The Revolution Will Not Be Televised
As we — or some — ready themselves for Obamafest ’09, otherwise known as the Obama Presidential Inauguration which will take place on Tuesday, January 20, much is being said about Obama and this past election’s impact on race in America. In truth, too much has been said about it already. If I hear one more ignorant soul, black or white, state that now that Obama has ascended to the presidency, black children can now dream big dreams really believing they can accomplish them, I will let out the loudest primal scream. Give me an effing break. Any black parent who has not instilled in his/her children the self-confidence it requires for superior achievement in uncharted territories needs to be punched in the throat — hard.
Some have seen Obama’s rise to power as bringing about not only historic, but revolutionary, change in this country and abroad. This remains to be seen. I, for one, doubt that the Obama presidency will, bring about the systemic change– the shaking of systems at the core – that is the hallmark of any revolution. America needs a revolution, but its birth, development, and implementation will not be a part of week-long self-congratulatory celebration. The revolution will not be announced in a press conference nor prognosticated by television pundits. In the words of singer/activist, Gil Scott-Heron, “The Revloution will not be televised.”
The Revolution, if and when it takes place, will come when each one of us embraces our own power to make a difference. Yes, it is true, we are the ones we’ve been waiting for.
True change will come about when we cease to become sheep and strive to become shepherds. It will take place when we are no longer distracted by the shiny glow of pomp and circumstance and ask the hard questions: “What does this have to do with me, my community, my progeny?” and “Will it/he/she/they make my life better in concrete and measurable ways?”
And where will this Revolution fashion its humble beginnings? In the PTA meetings and Neighborhood Watches. At the kitchen tables. In the coffee shops. It’s wherever people meet, exchange ideas, inspire one another and set about plans — regardless of how small — to make a change because they know that the ish ain’t right and they are ready to do something about it.
By the way, I am not talking merely about socio-political change but also change in the way that we do business with one another and the world. For example, who says that we have to rely on banks to finance our dreams? Individuals in cultures, both in the US and abroad, freely lend to one another bypassing the traditional banking systems, why can’t we do the same? And I have to smile when I type this post. Blogs and other new media like it serve as instruments of the revolution and, at the same time, are revolutionary themselves. They allow participants to speak their unvarnished and unfiltered truth to a worldwide audience and that audience to speak to them.

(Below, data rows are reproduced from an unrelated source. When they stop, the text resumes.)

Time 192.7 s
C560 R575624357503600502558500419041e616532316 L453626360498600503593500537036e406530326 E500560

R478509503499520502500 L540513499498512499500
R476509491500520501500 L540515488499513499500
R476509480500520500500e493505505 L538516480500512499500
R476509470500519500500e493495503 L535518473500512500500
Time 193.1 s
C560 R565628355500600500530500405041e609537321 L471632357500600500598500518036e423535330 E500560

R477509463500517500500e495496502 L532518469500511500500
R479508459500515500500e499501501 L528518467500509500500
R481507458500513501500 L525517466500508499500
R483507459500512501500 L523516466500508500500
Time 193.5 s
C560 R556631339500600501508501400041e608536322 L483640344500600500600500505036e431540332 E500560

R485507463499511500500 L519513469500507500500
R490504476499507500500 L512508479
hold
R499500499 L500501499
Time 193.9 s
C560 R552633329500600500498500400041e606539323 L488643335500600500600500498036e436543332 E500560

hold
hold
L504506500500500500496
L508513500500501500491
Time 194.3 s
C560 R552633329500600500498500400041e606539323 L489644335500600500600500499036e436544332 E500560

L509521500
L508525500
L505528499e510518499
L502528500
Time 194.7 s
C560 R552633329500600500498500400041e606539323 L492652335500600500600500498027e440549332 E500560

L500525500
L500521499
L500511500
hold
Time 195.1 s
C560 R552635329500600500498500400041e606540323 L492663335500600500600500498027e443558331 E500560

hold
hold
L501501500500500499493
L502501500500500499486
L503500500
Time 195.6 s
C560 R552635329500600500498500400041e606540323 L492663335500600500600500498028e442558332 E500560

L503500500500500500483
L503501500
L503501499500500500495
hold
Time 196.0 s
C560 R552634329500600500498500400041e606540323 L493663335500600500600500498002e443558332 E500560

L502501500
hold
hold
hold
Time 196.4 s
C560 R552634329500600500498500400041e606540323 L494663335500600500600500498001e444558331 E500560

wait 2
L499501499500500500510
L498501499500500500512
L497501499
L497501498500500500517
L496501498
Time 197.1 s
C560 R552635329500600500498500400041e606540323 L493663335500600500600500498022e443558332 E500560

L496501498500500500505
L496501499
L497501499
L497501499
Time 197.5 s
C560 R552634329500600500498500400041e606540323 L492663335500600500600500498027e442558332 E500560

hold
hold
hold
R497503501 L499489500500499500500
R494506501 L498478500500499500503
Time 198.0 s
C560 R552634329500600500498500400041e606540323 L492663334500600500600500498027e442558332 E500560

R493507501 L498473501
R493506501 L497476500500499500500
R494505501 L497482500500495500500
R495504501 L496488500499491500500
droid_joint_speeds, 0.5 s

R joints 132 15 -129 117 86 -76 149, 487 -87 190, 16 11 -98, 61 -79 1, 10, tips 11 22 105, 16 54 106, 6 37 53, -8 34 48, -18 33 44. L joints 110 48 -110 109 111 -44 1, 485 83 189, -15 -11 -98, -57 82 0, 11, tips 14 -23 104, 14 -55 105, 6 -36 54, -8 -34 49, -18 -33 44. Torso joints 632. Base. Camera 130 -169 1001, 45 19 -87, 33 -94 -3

Now you may be wondering what I will be doing on the day of the Inauguration. You probably are thinking that after all that big talk, I will still be glued to the television like everyone else. Well my friend, if you think that, you don’t know me very well. I am, at my core, a contrarian — when the sheep go left, I am obligated to go right. In other words, I will not be watching the festivities. I have work to do — immediate tasks to be completed and future ones to be planned. Obama made history. And I say, good for him. I’ve got to keep on my grind if I hope to make some history of my own.
And I highly recommend that you do the same. Taking a phrase from hip hop revolutionaries: Can’t stop. Won’t stop.
When she decided to post a comment on Facebook about what she termed, “Obamarama”, a friend of mine got blasted — hard. They even called her that most awful of words, “Republican”. People need to stop. I love what she had to say, “America’s on drugs smoking that Obama.”